Re: Paper and slides on indefiniteness of CH

Dear Sy,

I think I now have a much better grip on the picture you are working with. This letter is an attempt to sum thing up — both mathematical and philosophical — and express my misgivings, in what I hope you will take to be a light-hearted and friendly manner.

Let start with your radical potentialism. To set the stage let me recap.

In my letter on Oct. 26 I carefully laid out the varieties of potentialism and actualism and asked which version you held. You answered on Oct. 26 and I was pretty sure that I understood. But I wanted to be sure so I asked for confirmation. You confirmed that in your P.S. (of a letter on a different topic) on Oct. 26:

PS: In answer to an earlier question, I am indeed naturally inclined to think in terms of the stronger form of radical potentialism. Indeed I do think that, as with height actualism, there are arguments to suggest that the weaker form of radical potentialism without the stronger form is untenable.

Here “the stronger form of radical potentialism” was the one I explicitly asked for confirmation on. To be clear: You endorse the strong form of radical potentialism according to which for every transitive model of ZFC there is an actual extension (meaning an actual lengthening and/or thickening) in which that model is actually seen to be countable.

So, on this view, everything is ultimately (and actually) countable. Thus, on this view, we actually live in the hyperuniverse, the space of countable transitive models of ZFC. That’s all there is. That’s our world.

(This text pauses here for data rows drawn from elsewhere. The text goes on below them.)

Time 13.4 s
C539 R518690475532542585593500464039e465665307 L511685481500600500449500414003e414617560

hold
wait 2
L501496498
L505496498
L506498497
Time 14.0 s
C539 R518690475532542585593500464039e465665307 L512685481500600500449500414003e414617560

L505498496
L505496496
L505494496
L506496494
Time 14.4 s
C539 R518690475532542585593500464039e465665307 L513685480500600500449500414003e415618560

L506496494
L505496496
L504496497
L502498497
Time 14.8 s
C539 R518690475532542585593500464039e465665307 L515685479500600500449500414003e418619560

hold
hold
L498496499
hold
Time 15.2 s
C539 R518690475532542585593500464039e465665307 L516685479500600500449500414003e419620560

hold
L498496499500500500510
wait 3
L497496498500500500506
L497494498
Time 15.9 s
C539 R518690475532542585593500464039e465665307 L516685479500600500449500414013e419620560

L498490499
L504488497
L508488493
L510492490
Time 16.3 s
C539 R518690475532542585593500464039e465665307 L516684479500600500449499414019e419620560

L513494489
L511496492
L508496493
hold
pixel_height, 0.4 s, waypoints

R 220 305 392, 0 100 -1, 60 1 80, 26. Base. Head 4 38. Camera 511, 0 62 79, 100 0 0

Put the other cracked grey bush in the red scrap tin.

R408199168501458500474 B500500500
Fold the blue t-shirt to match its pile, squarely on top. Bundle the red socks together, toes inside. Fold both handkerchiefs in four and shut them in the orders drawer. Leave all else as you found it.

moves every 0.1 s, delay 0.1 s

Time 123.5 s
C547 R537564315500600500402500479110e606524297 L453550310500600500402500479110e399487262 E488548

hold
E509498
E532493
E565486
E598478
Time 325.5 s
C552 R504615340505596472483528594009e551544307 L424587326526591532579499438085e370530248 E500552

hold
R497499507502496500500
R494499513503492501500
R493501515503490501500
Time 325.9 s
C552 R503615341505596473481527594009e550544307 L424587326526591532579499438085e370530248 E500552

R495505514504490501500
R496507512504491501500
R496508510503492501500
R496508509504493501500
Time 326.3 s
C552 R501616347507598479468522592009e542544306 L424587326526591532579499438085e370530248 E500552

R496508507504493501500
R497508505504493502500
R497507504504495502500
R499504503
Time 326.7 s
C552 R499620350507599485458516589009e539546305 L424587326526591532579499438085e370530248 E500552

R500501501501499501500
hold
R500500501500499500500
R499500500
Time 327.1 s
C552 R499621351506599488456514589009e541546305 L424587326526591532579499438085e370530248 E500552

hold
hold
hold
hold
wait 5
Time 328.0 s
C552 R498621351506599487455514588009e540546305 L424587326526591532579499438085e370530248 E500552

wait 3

This is very close to Skolem’s view. He took it to entail that set theory had evaporated, which is why I used that phrase. But you do not. Why? Because one can still do set theory in this limited world. How?

This brings us back to my original questions about your “dual use of ‘V'”, at times for little-V’s (countable transitive models of ZFC) and at other times for “the real thing”, what I called SUPER-V (to disambiguate the notation). I had originally thought that your view was this: There is SUPER-V. Actualism holds with regard to SUPER-V. There are no actual lengthenings or thickenings of SUPER-V, only virtual ones. Everything takes place in SUPER-V. It is the guide to all our claims about “intrinsic justifications on the basis of the “maximal” iterative conception of set” (subsequently demoted to “intrinsically motivated (heuristically) on the basis of the ‘maximal’ iterative conception of set”). By appealing to the downward Löwenheim-Skolem theorem I thought you were arguing that without loss of generality we could gain insight into SUPER-V by investigating the space of countable transitive models of ZFC.

The virtue of that picture (which I erroneously thought you held) is that you would have something to hang your hat on — SUPER-V –, something to cash out the intuitions that you claimed about the ” ‘maximal’ iterative conception of set”. The drawback what that it was hard to see (for me at least) how we could gain insight into SUPER-V (which had no actual lengthenings or thickenings) by investigating countable transitive models of ZFC (which do!).

But that is all neither here not there, since that is not your view. Your view is far more radical. There is just the hyperuniverse, the space of countable transitive models of ZFC. There is no need for appeal to the Löwenheim-Skolem theorem, since everything is countable!

I now have a much better grip on the background philosophical picture. This is what I suspected all along the way that is why I have been pressing you on these matters.

I want now to examine this world view — to take ii seriously and elaborate its consequences. To do that I will follow your lead with Max and tell a story. The story is below, out of the main body of this letter.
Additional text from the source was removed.